Ne laissez pas la Fifa vous tromper plus tard, lorsque le président Gianni Infantino parlera de son ton motivé de la meilleure Coupe du monde de tous les temps, car c’est ce qu’il va faire. Clair et vrai. Réalisez que c’est un non-sens. Oui, à certains égards, il a raison, par exemple au sens logistique. Mais pour toutes ces merveilles du monde des stades, des routes, des métros et autres, un prix si élevé a été payé par les migrants qu’il est déjà salace de mentionner que la Coupe du monde est un tel succès.
Parlons foot. Nous sommes assis ici au Qatar à regarder trop de versions sur-organisées, surmenées et grincheuses du jeu original, avec si peu de différence dans les dernières étapes du tournoi que qui gagne est plus ou moins une question de chance. Une occasion manquée, un arbitre qui ne donne pas de carton rouge, un penalty sur le poteau, une pointe de provocation ; cela peut être suffisant pour obtenir un tour de plus.
Dans le pays complètement inventé qu’est le Qatar, on assiste à un football presque complètement dirigé, le tour de passe-passe des entraîneurs, qui disent que les autres jouent aussi au comptoir et de manière compacte, et qu’ils n’ont pas le choix. Ils sont ensemble dans la conspiration contre la liberté de pensée et de fantaisie. Presque tout le monde se joint parfaitement à la polonaise de la destruction, avec la victoire comme moment d’alléluia.
Mais le football, surtout une Coupe du monde, c’est aussi un divertissement. Le foot c’est l’aventure. Ce n’est que lorsqu’il y a un but rapide que l’autre pense : merde, essayons aussi de trouver l’aventure. Sam Planting avait un point dans cette colonne d’échange lundi, quand il a regardé au-delà de l’hystérie du succès ou de l’échec. « Avec un football tout sauf étincelant, mais solide sur le plan défensif, les Pays-Bas ont réalisé une excellente performance », a-t-il observé à propos de l’Orange.

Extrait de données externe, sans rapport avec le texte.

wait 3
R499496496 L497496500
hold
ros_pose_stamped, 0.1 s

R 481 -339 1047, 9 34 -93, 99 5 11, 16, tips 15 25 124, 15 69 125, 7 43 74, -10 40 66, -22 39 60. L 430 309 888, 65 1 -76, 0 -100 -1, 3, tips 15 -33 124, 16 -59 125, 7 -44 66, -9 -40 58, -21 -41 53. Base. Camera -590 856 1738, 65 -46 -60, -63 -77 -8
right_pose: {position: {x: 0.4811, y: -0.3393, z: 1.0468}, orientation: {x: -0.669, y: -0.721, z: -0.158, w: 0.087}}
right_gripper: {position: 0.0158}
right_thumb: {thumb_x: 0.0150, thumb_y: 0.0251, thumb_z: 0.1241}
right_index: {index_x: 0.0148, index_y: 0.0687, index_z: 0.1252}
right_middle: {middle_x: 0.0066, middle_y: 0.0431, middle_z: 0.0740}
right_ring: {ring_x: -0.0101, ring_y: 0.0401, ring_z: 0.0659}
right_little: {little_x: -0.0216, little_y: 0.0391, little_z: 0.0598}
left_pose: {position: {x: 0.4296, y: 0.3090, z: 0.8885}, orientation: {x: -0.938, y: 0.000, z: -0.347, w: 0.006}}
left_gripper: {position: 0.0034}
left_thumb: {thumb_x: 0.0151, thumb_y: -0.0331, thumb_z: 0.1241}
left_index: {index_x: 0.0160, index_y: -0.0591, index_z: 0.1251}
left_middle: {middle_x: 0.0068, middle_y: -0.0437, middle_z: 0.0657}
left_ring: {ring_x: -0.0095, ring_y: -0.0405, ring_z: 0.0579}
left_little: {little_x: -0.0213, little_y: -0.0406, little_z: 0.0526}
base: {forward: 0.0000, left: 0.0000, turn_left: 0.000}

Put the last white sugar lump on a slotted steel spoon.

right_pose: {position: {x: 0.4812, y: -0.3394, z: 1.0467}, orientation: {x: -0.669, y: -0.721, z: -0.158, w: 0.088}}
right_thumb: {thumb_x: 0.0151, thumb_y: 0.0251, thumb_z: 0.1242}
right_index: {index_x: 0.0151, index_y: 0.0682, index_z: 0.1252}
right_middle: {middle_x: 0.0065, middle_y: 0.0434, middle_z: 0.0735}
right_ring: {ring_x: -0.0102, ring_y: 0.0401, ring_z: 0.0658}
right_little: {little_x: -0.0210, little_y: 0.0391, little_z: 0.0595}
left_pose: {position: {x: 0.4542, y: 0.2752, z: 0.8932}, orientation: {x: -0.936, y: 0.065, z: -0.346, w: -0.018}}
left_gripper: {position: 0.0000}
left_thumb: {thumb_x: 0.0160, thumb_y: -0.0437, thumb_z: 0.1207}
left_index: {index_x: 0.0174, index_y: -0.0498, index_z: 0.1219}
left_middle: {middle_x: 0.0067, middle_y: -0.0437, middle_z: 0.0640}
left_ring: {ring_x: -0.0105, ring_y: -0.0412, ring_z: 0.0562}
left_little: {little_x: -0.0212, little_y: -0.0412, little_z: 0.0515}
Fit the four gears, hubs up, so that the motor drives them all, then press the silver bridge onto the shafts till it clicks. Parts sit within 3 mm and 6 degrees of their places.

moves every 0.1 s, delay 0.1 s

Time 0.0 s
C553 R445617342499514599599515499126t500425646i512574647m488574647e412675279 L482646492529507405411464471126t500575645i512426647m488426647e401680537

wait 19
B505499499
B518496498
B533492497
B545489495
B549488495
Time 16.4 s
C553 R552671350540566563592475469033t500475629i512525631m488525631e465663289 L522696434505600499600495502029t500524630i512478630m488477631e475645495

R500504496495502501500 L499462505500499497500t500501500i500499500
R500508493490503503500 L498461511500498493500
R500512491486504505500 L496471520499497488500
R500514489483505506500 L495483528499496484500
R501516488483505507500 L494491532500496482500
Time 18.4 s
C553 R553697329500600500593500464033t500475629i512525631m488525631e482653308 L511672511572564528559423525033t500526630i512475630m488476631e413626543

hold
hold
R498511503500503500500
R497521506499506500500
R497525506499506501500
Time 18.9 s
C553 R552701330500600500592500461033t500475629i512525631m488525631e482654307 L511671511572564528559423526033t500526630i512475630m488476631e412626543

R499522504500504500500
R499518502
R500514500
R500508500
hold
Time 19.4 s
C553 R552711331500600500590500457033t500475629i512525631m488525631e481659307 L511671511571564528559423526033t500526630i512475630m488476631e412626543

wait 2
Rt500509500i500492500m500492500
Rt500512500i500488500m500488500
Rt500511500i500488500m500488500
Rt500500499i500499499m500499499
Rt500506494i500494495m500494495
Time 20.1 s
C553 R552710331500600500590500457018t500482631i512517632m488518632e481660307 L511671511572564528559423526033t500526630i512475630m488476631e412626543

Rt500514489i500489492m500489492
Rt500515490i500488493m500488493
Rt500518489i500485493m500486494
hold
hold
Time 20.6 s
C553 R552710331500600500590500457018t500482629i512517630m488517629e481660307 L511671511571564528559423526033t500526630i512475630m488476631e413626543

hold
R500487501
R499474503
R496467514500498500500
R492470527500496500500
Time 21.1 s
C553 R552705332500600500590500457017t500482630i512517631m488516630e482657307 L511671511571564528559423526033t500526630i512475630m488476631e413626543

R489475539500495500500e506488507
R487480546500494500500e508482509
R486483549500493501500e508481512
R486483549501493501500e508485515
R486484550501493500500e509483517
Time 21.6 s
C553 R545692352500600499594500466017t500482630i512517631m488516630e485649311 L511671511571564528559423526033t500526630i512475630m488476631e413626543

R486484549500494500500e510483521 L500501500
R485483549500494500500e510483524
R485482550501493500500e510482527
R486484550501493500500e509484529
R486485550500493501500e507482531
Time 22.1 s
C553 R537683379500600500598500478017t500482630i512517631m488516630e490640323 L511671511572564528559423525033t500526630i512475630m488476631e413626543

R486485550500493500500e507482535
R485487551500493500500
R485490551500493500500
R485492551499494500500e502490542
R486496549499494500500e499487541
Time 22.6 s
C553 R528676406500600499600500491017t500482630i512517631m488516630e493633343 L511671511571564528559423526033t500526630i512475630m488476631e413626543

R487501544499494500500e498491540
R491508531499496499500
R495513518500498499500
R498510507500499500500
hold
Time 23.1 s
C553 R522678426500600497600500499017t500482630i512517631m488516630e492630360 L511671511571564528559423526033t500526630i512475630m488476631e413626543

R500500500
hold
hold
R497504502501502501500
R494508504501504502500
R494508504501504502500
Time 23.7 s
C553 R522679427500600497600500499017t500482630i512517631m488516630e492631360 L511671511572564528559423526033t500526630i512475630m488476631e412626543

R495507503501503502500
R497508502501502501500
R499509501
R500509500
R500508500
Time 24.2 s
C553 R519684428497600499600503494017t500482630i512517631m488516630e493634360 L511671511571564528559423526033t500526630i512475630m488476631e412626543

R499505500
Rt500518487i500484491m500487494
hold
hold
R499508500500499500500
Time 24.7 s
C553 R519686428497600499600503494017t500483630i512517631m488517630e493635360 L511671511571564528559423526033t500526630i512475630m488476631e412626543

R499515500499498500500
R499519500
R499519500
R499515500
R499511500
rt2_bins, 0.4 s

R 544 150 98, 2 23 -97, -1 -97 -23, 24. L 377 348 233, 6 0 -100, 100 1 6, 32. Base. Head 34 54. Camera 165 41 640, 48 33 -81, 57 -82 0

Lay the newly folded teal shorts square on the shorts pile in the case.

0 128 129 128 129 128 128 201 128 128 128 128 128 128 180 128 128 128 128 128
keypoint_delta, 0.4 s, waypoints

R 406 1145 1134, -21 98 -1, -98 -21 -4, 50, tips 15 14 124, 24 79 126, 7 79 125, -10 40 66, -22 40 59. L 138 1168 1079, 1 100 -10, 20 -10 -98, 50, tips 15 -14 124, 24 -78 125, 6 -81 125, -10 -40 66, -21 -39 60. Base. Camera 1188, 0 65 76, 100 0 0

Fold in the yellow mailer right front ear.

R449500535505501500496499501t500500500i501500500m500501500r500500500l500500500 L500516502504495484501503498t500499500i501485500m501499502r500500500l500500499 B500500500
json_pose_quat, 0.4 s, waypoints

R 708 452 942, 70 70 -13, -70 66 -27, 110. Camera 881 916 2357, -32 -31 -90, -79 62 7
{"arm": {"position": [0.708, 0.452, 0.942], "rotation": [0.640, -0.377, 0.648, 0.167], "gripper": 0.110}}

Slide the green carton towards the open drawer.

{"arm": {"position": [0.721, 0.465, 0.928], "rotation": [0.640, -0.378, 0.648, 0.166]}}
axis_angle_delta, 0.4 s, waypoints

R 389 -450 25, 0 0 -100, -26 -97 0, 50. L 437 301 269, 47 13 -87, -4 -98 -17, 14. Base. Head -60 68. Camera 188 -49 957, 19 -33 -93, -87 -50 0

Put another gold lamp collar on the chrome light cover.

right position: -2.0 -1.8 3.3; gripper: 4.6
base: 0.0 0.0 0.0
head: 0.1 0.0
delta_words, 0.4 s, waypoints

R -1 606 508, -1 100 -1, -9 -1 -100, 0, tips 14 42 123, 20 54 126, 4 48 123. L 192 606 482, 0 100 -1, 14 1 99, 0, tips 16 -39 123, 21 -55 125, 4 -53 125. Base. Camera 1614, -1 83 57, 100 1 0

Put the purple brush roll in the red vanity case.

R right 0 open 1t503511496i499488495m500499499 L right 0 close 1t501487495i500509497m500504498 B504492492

Son commentaire n’est qu’un. Si les Pays-Bas avaient perdu contre l’Argentine dans un match palpitant, tout le monde aurait été en paix. Atteindre ensuite les quarts de finale aurait en effet été un excellent exploit pour une sélection pas exceptionnellement talentueuse avec trop de joueurs sans forme.
Seulement : jusqu’à la 70e minute, il ne s’est quasiment rien passé du côté des Pays-Bas, tout comme lors des duels précédents. Frenkie de Jong était un travailleur assidu au lieu d’un sky stormer sur les coups de pied. Nous nous attendons à ce que Denzel Dumfries représente le plus grand danger. Maintenant qu’on en est là, il est grand temps, avec tout le respect que je dois à Dumfries, de penser à l’entraînement, à la tactique, à tout en fait.
Dans l’ensemble, nous voyons trop peu de football qui est plus que de la tension, des trucs tactiquement guindés et un drapeau peint sur la joue. L’enfant qui reçoit un ballon pour son anniversaire, sort et ne veut rien de plus que jouer avec ce ballon, est devenu le pro calculateur qui n’a plus nécessairement besoin du ballon. Le football de réaction comme Saint Graal.
Le Maroc n’a le ballon que 30 % du temps, car il dresse un mur devant son but et laisse presque toute l’initiative à l’adversaire. Ils défendent cela d’une manière formidable, mais les Marocains sucent aussi la vie du football. Supposons qu’ils gagnent contre les Français mercredi, alors c’est une sensation, aussi peut-être formidable pour l’intégration, pour le monde arabe, pour la libération de l’ancien colonisateur et pour ce qui est ajouté par les universitaires. Mais pour le football lui-même : s’il vous plaît, que ce soit la France.